La convivenci­a se reanudó. Pasaron unas semanas y el padre de Alejandro murió, lo cual lo desequilib­ró. La violencia volvió a ellos.

“Mi hija me señalaba las sillas que él rompía y me decía: ‘Papi, papi’. Yo la abrazaba”.

La casa se transformó en un territorio fatal. “Ahí empezó a empeorar. Él me gritaba, yo le gritaba. Él me enfrentaba, yo lo enfrentaba. Él me pegaba, yo le pegaba”, recordaría. “Las dis- cusiones eran por cualquier cosa, ni él sabía por qué descutía. Luego lloraba y venía y me pedía perdón... Y yo siempre lo perdoné”.

Quince días antes del que sería el último para él, Alejandro se fue de la casa. Y dejó a Ayelén como siempre, llorando.

Ninguno lo soportó. Dos días antes del final, él regreso. Tenía planes y la alegría de una moto, que fue a retirar para mostrarle.

Era el 9 de diciembre de 2016. Alejandro apareció a las ocho de la noche casa con sus dos ruedas flamantes para invitar a Ayelén y a la nena a dar una vuelta. Todo salió mal: arrancaron y la chiquita se resbaló al suelo.

Ayelén se indignó. Vio que su hija se había raspado y lo insultó. Él le respondió que no era nada, que no le gritara, pero no la calmó. La violencia entró en velocidad final.

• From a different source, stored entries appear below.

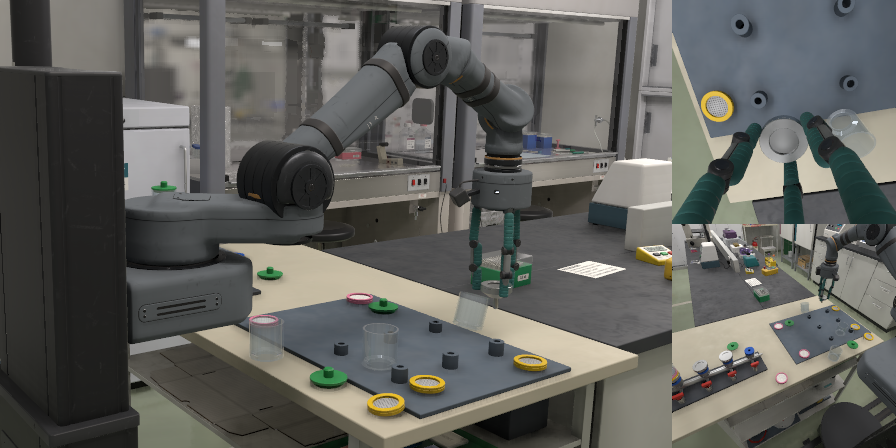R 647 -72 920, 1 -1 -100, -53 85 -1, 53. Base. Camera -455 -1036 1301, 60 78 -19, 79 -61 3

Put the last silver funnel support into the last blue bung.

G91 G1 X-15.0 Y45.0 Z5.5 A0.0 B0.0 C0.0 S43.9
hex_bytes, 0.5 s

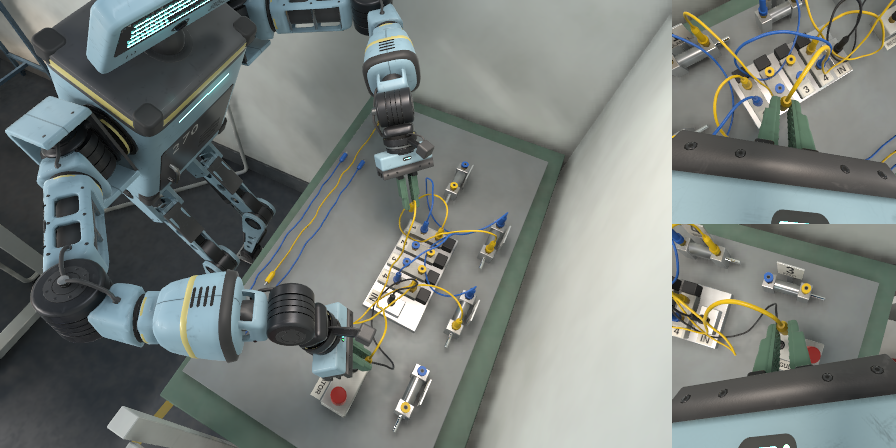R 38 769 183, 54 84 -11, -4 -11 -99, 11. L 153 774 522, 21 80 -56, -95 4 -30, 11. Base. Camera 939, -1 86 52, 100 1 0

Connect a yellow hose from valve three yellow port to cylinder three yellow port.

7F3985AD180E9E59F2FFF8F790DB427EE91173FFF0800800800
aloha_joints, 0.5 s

-Andate a la mierda y no vengas nunca más, gritó ella. Giró y abrió la puerta de su casa para entrar, cuando sintió que él se le acercaba por detrás hecho una furia y la empujaba.

“En la mesada había un bowl, un tupper y dos cuchillas. Cuando él me empuja, yo pensando que íbamos a terminar mal, agarro la chuchilla con la mano derecha... La agarré del mango para asustarlo”, afirmaría Ayelén, intentando graficar cómo había girado hacia él en el momento en el que le caía encima.

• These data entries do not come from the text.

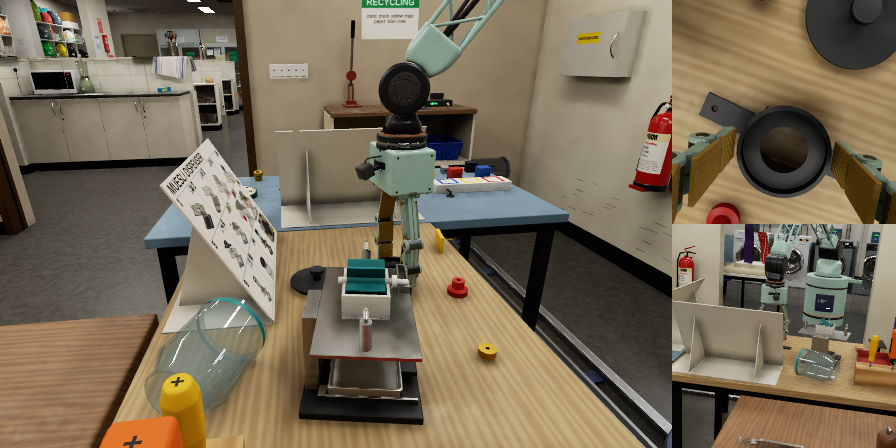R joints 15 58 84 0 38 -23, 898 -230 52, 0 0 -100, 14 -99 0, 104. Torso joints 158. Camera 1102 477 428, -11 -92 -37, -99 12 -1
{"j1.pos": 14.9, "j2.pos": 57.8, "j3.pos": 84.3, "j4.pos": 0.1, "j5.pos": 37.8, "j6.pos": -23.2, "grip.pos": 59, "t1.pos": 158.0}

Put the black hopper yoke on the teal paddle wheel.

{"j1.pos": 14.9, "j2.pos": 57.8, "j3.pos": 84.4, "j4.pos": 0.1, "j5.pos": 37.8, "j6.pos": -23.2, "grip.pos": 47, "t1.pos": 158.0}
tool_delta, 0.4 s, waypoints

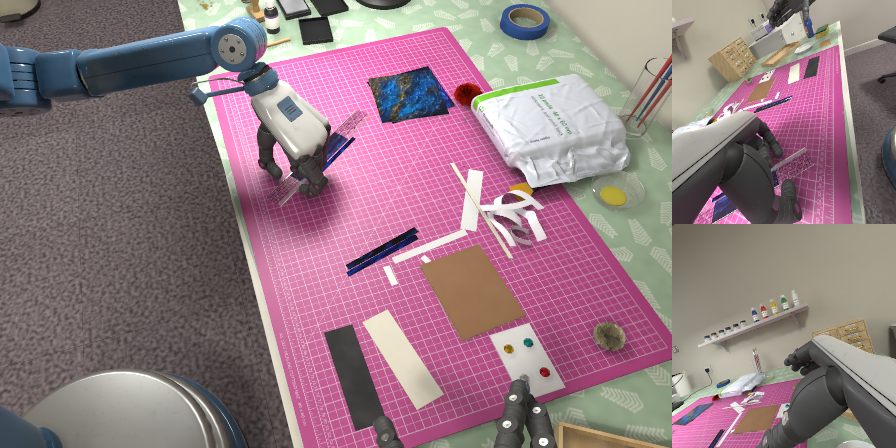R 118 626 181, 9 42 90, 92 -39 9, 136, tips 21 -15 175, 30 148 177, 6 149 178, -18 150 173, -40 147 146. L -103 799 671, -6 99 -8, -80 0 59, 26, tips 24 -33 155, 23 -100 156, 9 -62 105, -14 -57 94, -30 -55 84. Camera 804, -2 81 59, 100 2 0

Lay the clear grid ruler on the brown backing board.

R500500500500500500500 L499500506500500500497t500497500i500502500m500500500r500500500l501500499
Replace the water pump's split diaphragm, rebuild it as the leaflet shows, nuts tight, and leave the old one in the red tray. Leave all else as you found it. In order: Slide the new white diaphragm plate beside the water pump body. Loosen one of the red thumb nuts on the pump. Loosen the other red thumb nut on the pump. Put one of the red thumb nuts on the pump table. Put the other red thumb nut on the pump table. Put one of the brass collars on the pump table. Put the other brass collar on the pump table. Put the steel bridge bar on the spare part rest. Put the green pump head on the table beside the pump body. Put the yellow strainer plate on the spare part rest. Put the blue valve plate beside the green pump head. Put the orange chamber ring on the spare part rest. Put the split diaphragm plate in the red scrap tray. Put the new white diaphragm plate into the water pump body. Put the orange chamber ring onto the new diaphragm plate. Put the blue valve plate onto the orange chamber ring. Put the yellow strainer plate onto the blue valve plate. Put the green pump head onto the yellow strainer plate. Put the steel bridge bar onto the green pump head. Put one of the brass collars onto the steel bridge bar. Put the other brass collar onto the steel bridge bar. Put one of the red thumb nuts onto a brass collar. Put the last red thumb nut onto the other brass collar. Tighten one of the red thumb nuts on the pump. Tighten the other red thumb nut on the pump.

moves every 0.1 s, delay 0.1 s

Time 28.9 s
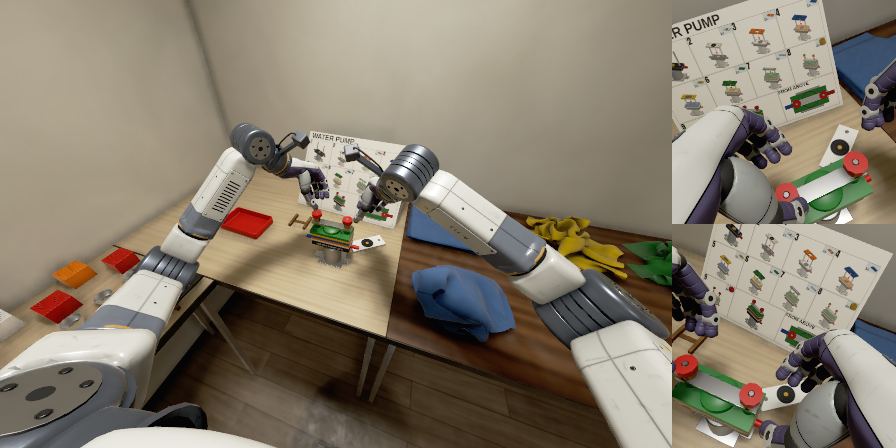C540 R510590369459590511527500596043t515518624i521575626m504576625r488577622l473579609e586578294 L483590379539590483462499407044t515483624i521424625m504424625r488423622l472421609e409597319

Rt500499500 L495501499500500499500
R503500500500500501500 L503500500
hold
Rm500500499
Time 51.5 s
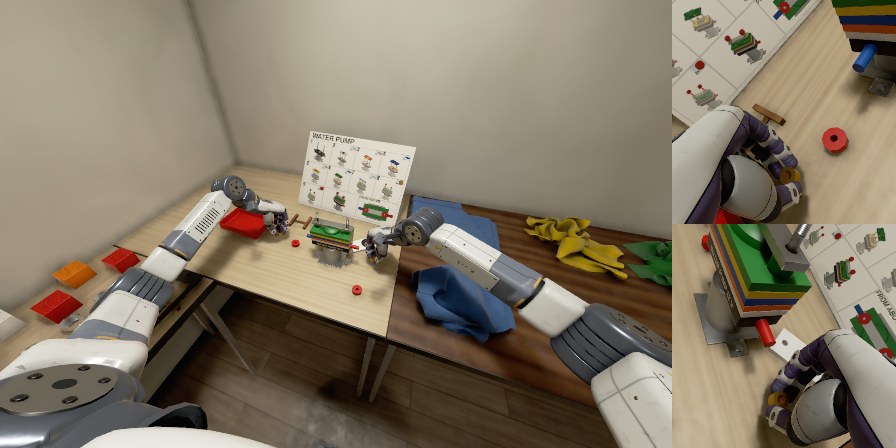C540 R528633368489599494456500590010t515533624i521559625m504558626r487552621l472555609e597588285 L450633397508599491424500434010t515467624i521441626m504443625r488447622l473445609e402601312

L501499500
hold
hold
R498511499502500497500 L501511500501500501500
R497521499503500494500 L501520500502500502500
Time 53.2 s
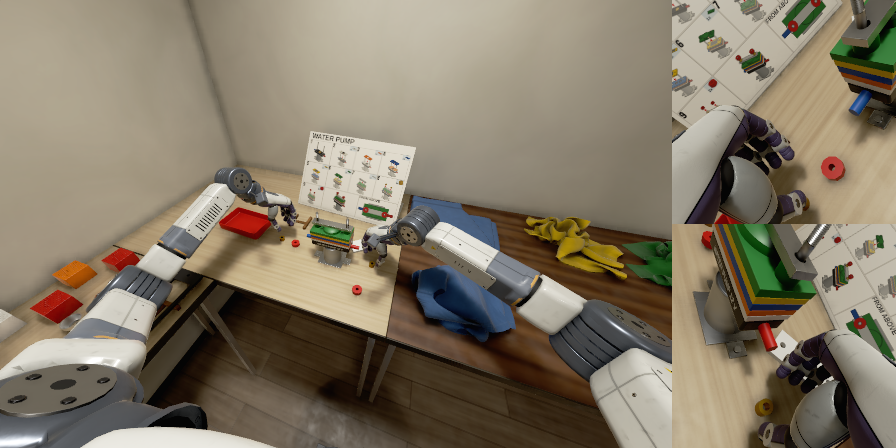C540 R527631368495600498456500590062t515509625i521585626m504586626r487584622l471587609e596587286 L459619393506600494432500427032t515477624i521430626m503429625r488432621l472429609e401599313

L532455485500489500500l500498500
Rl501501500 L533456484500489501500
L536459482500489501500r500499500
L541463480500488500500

“En ningún momento sentí que le clavé una cuchilla. Me di vuelta y él estaba ahí”.

Alejandro caminó hacia la calle y cayó en la vereda, boca arriba, con el torso desnudo. La sangre que salía de su axila izquierda formó un charco a su alrededor. Ayelén se le tiró encima y trató de cubrir con una remera el tajo de ocho centímetro­s que le había hecho.

“Ella le pedía perdón, que lo disculpara. Alejandro le decía que estaba bien, que la perdonaba, que no era nada”, relataría un vecino.

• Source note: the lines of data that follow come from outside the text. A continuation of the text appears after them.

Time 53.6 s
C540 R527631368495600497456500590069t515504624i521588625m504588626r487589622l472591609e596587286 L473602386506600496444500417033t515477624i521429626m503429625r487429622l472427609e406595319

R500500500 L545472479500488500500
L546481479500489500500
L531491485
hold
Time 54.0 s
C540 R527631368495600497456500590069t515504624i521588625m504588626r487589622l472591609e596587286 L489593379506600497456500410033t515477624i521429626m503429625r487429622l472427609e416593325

Llegó la ambulancia y se lo llevó a Alejandro. Llegó la Policía y se la llevó a Ayelén.

La noticia de la muerte de Alejandro cayó sobre Ayelén acompañada por el clic de las esposas sobre sus muñecas. Él tenía 21 años. Ella, 20. Y un embarazo de cinco meses.

“Me salió mal”, le balbuceó a la Policía. “Pensé que él se iba a asustar y no que iba a pasar lo que pasó”, agregó. “Tuve muy mala suerte”.

Ayelén fue a parar a una comisaría. La procesaron por homicidio calificado, delito que sólo se castiga con perpetua, pese a que Alejandro les había dicho a los médicos que la puñalada había sido “un accidente doméstico”.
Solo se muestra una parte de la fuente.